Черный пес виновато опустил морду. Незнакомец подошел к нему, взял страшную морду в ладони, нагнулся, присев на одно колено, и пристально заглянул в глаза. Секунд десять он смотрел на него в упор, а потом пес жалобно заскулил, вырвался, но не убежал, а, дрожа всем телом, уткнулся мордой в ботинки мужчины. Тот усмехнулся горделиво и довольно, как житель диких джунглей, обративший хищников в бегство.
— Я вижу, вижу, прощения просишь, — спокойно произнес незнакомец, перестав улыбаться. — Я тебе говорю: больше не безобразничать, и ребятам твоим сообщи, еще раз увижу — пожалеете. Бегите.
Собаки одновременно вскочили и унеслись прочь.
Марина и Милена Андреевна, оцепенев, смотрели на своего спасителя. А тот, как ни в чем не бывало, весьма галантно обернулся и отвесил в их сторону шутливый полукивок-полупоклон.
— Позвольте вам помочь, — произнес он и протянул руку сначала пожилой женщине, а потом Марине.
— К-как…? — только и смогла выдавить Марина. Как произошло это чудо? Как они вас послушались? Как вы с ними разговаривали? Как вы тут появились? Вопросов было много, но у нее получилось только два слова. — Как это?
А Милена Андреевна от испуга вообще потеряла дар речи. Мужчина улыбнулся обеим и словно бы никому.
— Вам на остановку? Давайте я вас провожу. Тут небезопасно по ночам, — его голос враз утратил жесткие нотки и стал мягким и заботливым. Он подставил им обе руки и непринужденно зашагал по улице, примеряясь к шагам пожилой женщины. — Вы из гостей идете?
— Не-ет, — промямлила Марина. — Мы с работы. Вон с того склада.
— Вы очень беспечны, — нахмурился он, — одни, без сопровождения в такое время!
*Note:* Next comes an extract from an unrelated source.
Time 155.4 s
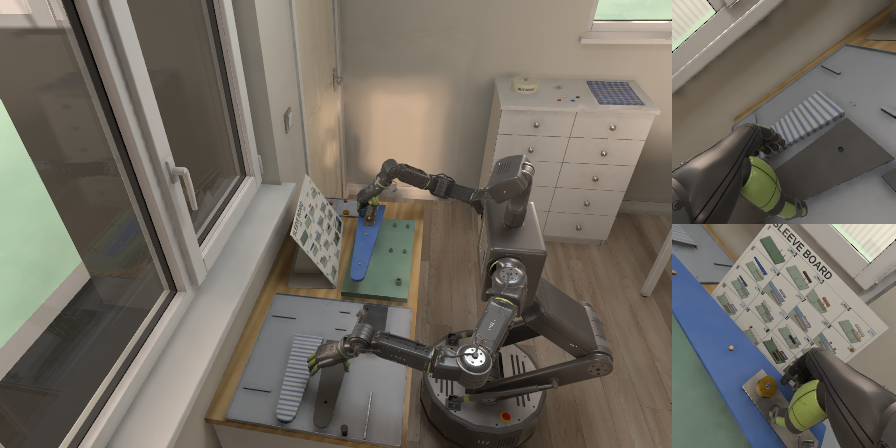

— А вы бы с нашим начальником поговорили как с собачками, чтобы не заставлял по ночам работать, — вдруг ни с того ни с сего выдала Милена Андреевна и глупо хихикнула. Марина отчего-то покраснела за нее, но и порадовалась, что коллега в порядке, а не лишилась с перепуга рассудка.
А мужчина от души расхохотался.
— Собачки вообще-то смирные, а меня слушаются, потому что я их подкармливаю. Вашего начальника, боюсь, так, как собачек отругать не получится, ему же не перепадает от меня вкусных косточек каждое утро!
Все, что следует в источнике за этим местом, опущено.